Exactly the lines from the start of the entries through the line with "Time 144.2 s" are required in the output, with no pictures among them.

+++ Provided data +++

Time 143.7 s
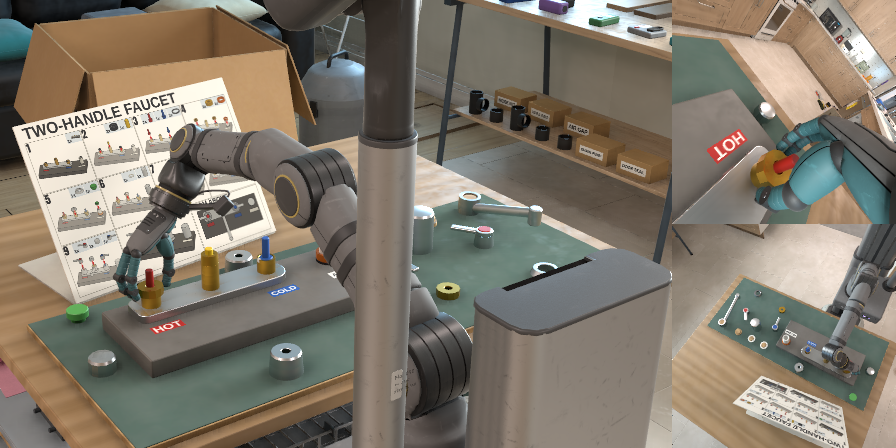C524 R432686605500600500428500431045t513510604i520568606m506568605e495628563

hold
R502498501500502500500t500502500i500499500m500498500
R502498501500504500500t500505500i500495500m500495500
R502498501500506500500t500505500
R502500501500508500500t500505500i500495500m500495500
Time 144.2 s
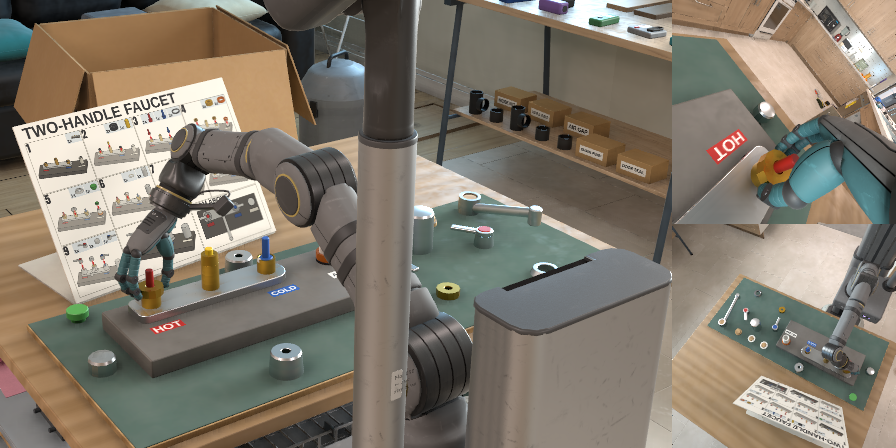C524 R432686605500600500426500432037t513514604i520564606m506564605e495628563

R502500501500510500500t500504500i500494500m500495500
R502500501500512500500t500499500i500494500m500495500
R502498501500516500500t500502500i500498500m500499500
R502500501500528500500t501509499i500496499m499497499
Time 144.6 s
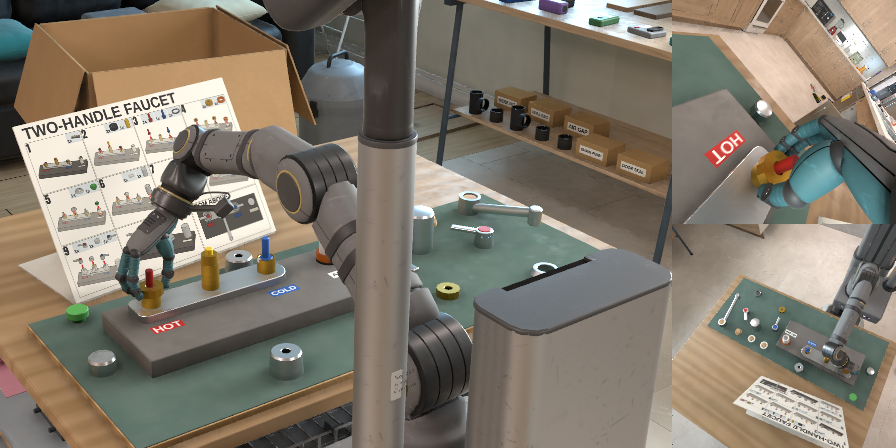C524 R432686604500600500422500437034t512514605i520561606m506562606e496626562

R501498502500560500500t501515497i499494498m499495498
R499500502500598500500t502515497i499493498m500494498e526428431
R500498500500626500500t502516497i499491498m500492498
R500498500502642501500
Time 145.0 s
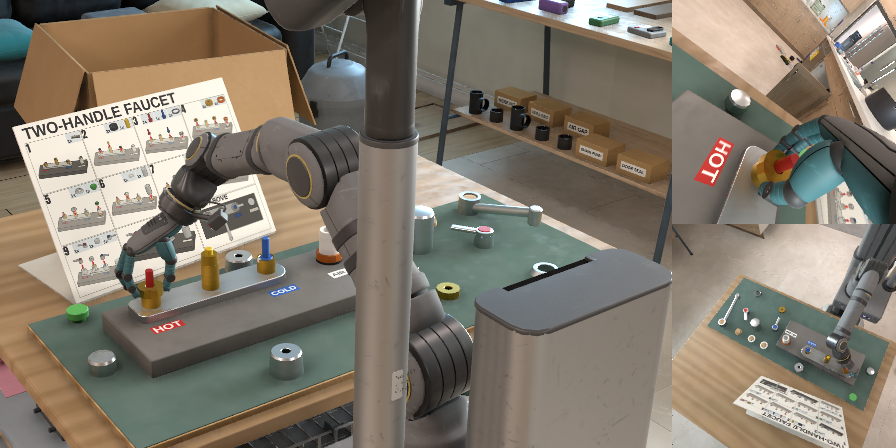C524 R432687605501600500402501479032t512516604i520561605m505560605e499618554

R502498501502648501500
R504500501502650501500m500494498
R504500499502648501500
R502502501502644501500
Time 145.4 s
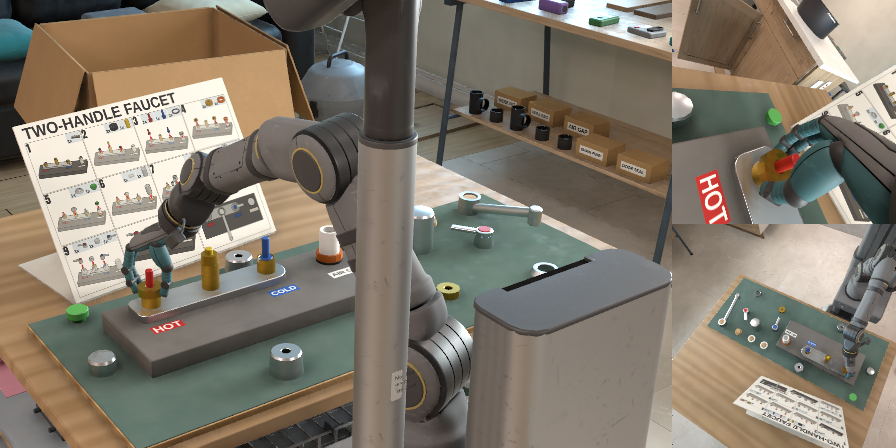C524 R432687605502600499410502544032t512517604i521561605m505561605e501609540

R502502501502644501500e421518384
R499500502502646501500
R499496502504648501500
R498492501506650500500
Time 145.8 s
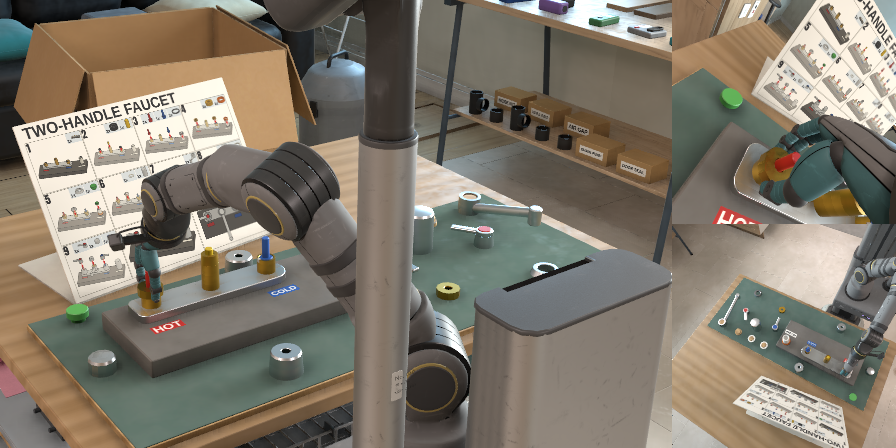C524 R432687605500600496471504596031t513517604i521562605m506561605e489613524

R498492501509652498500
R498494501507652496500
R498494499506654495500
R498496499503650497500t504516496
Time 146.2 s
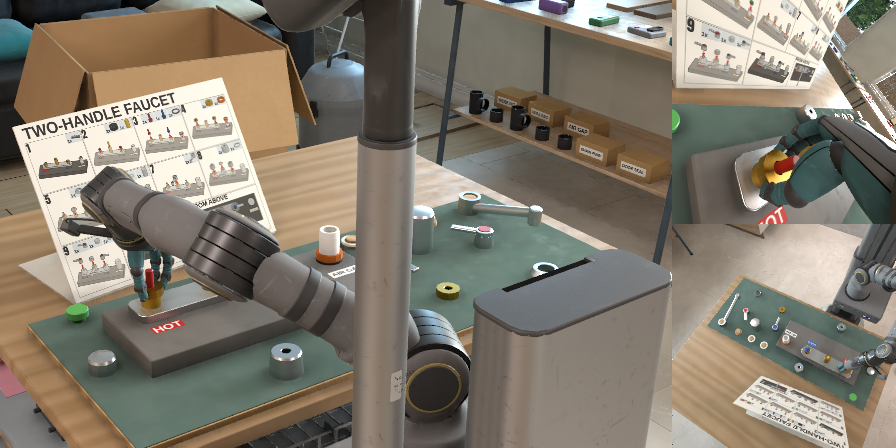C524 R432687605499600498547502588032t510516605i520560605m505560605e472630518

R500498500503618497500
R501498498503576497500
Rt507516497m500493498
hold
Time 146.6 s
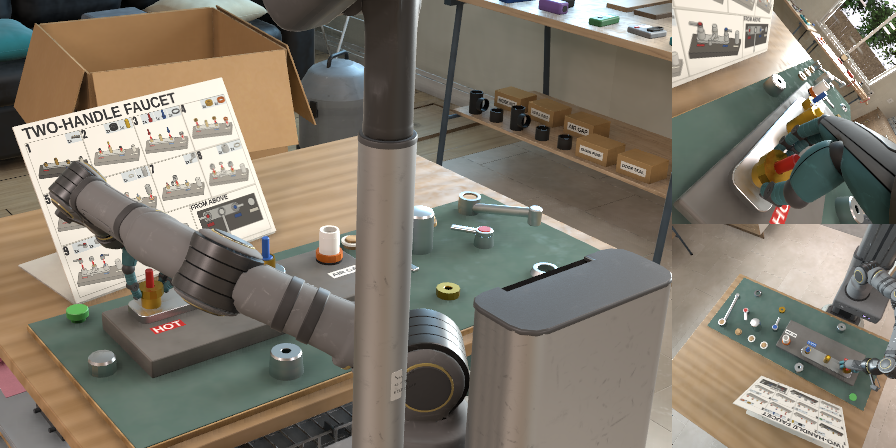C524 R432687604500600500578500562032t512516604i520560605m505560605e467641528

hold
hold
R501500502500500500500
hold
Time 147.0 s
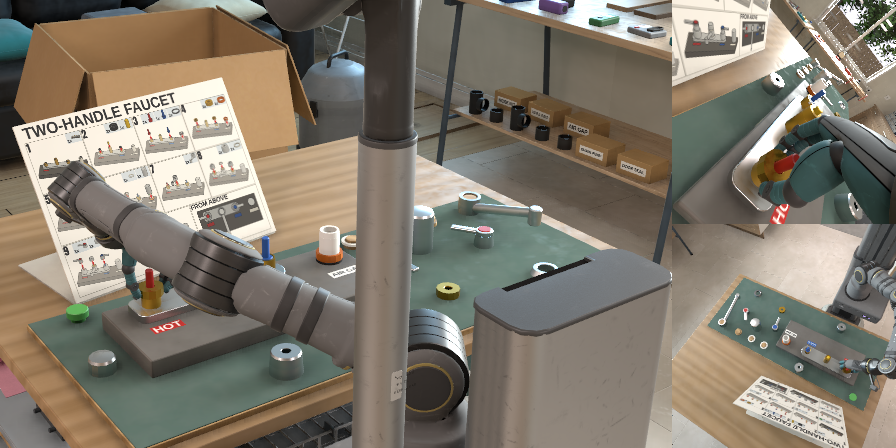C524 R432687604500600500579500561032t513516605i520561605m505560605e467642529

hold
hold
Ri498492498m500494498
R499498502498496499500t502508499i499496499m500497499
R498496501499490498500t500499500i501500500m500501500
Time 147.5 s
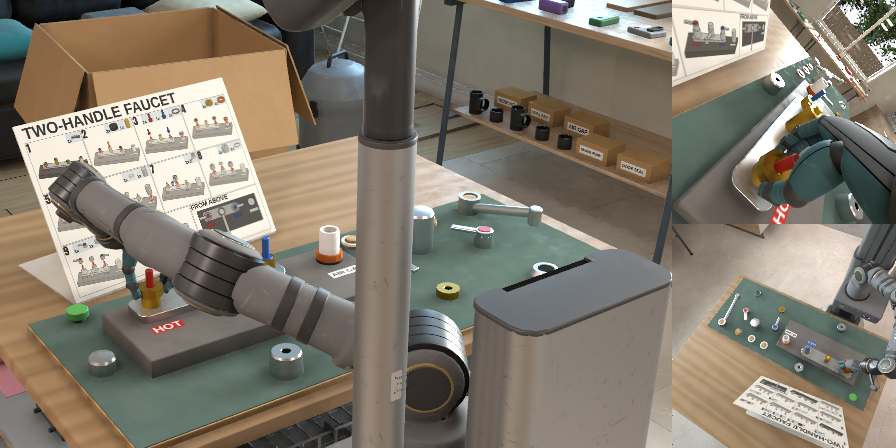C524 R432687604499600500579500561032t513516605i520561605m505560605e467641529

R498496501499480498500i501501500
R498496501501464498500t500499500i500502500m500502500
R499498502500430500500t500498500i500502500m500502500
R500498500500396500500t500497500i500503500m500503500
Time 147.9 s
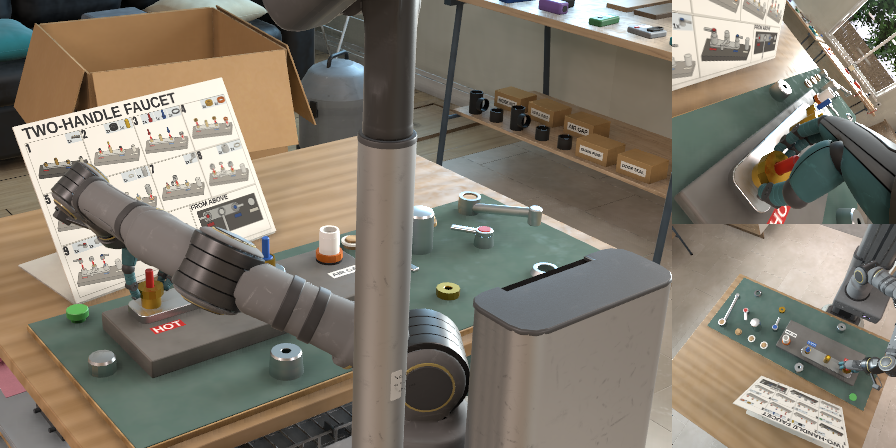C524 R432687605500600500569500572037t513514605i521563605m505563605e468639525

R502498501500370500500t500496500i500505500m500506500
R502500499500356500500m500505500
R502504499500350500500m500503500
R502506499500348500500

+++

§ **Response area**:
Time 143.7 s
C524 R432686605500600500428500431045t513510604i520568606m506568605e495628563

hold
R502498501500502500500t500502500i500499500m500498500
R502498501500504500500t500505500i500495500m500495500
R502498501500506500500t500505500
R502500501500508500500t500505500i500495500m500495500
Time 144.2 s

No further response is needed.